If you change the major version, you must update the import path. Version 2 requires the path github.com/user/mylib/v2. The go.mod file must declare module github.com/user/mylib/v2. All imports inside the module must use the /v2 suffix. If you forget, the toolchain complains with module declares its path as "github.com/user/mylib" but was required as "github.com/user/mylib/v2". Bump the major version carefully. Update the path everywhere.

Decision matrix

Choose the right strategy for your code.

Use a published public module when you want the community to use your code. Publish when the API is stable and the tests pass. Push the tag to make the version available.

Use a replace directive when you are developing a module locally and need to test it in a consumer project. Add replace github.com/user/mylib => ../mylib to the consumer's go.mod. Remove the directive before publishing the consumer.

Use a private module when the code contains internal logic or secrets. Configure GOPRIVATE in your CI environment. Use a private proxy if your team needs caching and audit logs.

Use a monorepo with multiple modules when different teams need independent versioning. Create a go.mod in each subdirectory. Tag releases for each module separately.

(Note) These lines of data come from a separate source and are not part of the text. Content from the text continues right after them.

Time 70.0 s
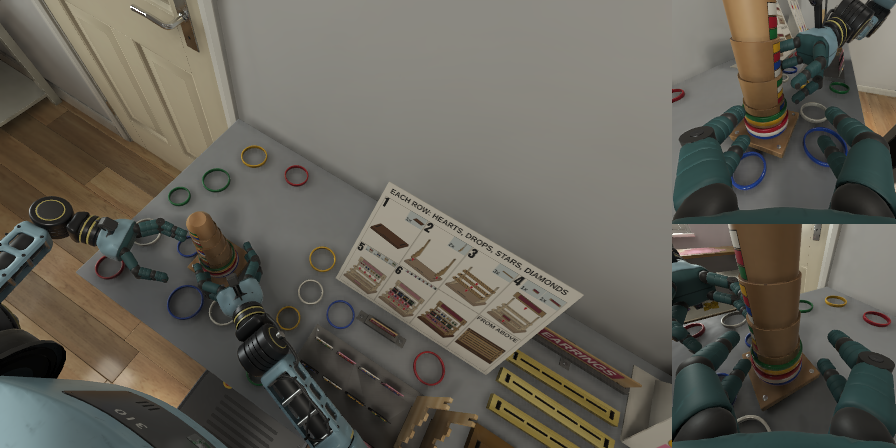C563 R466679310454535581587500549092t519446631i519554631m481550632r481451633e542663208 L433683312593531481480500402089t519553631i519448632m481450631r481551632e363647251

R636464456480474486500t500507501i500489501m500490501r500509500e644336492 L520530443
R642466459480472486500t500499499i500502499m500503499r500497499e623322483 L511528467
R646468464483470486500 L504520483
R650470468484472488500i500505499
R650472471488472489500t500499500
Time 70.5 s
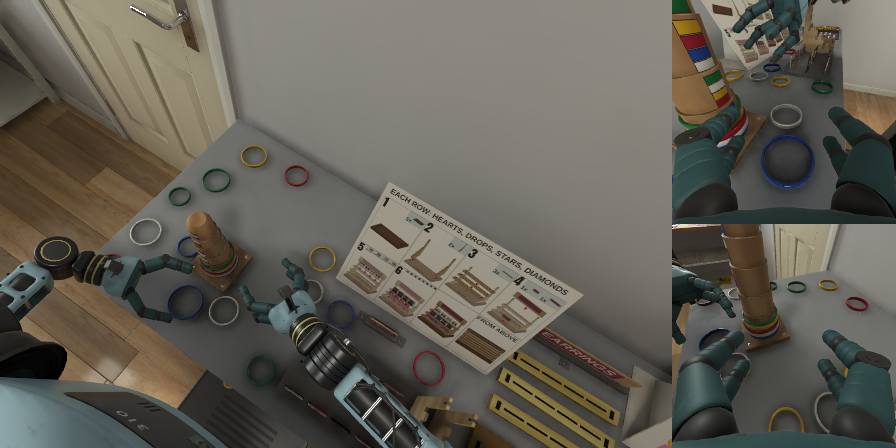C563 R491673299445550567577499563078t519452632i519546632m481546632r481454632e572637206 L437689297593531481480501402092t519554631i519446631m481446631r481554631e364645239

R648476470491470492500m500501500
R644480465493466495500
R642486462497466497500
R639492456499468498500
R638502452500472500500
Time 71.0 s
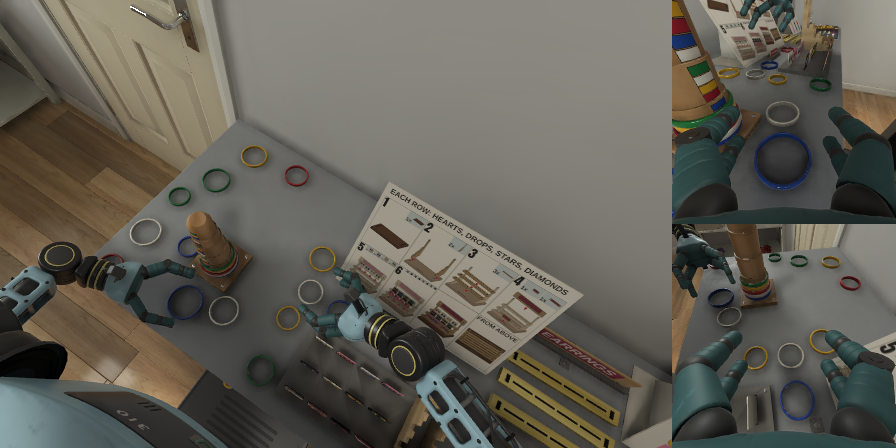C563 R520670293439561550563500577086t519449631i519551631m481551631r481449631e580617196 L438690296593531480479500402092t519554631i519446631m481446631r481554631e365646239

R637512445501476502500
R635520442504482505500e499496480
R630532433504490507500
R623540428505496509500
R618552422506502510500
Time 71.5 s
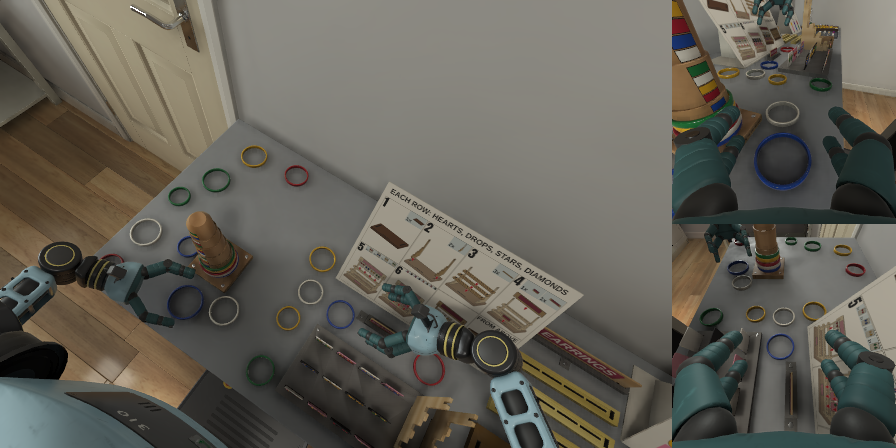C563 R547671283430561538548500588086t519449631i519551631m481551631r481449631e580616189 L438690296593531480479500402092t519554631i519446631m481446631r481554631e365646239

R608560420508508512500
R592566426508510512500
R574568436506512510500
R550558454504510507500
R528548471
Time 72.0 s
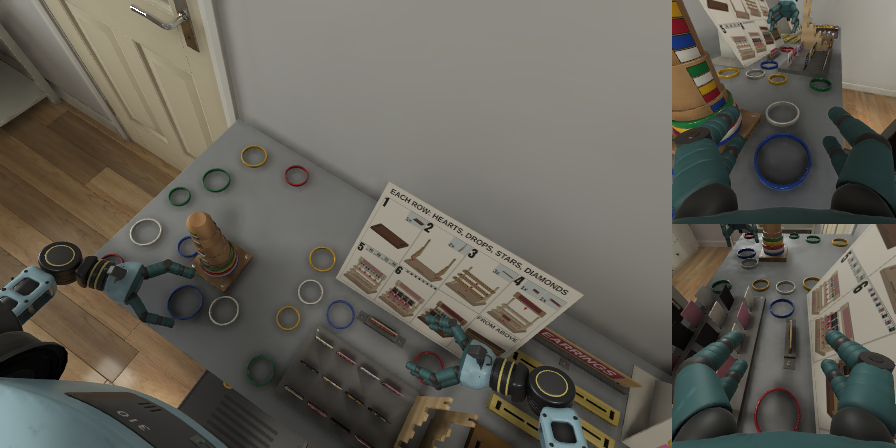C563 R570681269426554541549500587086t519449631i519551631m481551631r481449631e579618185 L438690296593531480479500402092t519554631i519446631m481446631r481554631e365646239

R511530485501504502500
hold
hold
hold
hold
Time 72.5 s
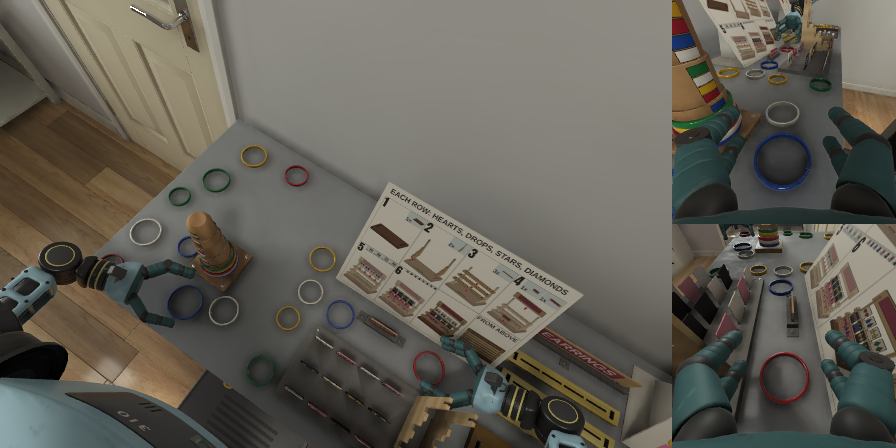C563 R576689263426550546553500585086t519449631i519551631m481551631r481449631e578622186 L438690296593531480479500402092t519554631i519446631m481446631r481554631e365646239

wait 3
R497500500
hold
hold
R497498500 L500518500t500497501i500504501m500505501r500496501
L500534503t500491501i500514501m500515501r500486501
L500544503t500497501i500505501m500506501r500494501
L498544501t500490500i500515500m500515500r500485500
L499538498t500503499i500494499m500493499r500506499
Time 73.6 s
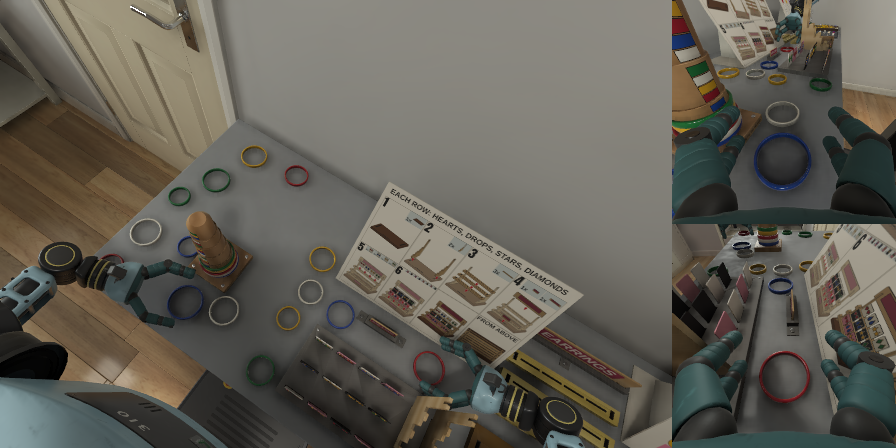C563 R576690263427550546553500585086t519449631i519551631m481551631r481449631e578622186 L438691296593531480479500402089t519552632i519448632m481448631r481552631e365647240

This allows teams to ship updates without coordinating on a single version number.

Use plain sequential code when you don't need concurrency: the simplest thing that works is usually the right thing. Modules add overhead. If the code is a single script for personal use, skip the module. Just run go run main.go.

Where to go next

Tags are versions. Push the tag, or the world doesn't see it. The proxy reads tags. Trust the tag.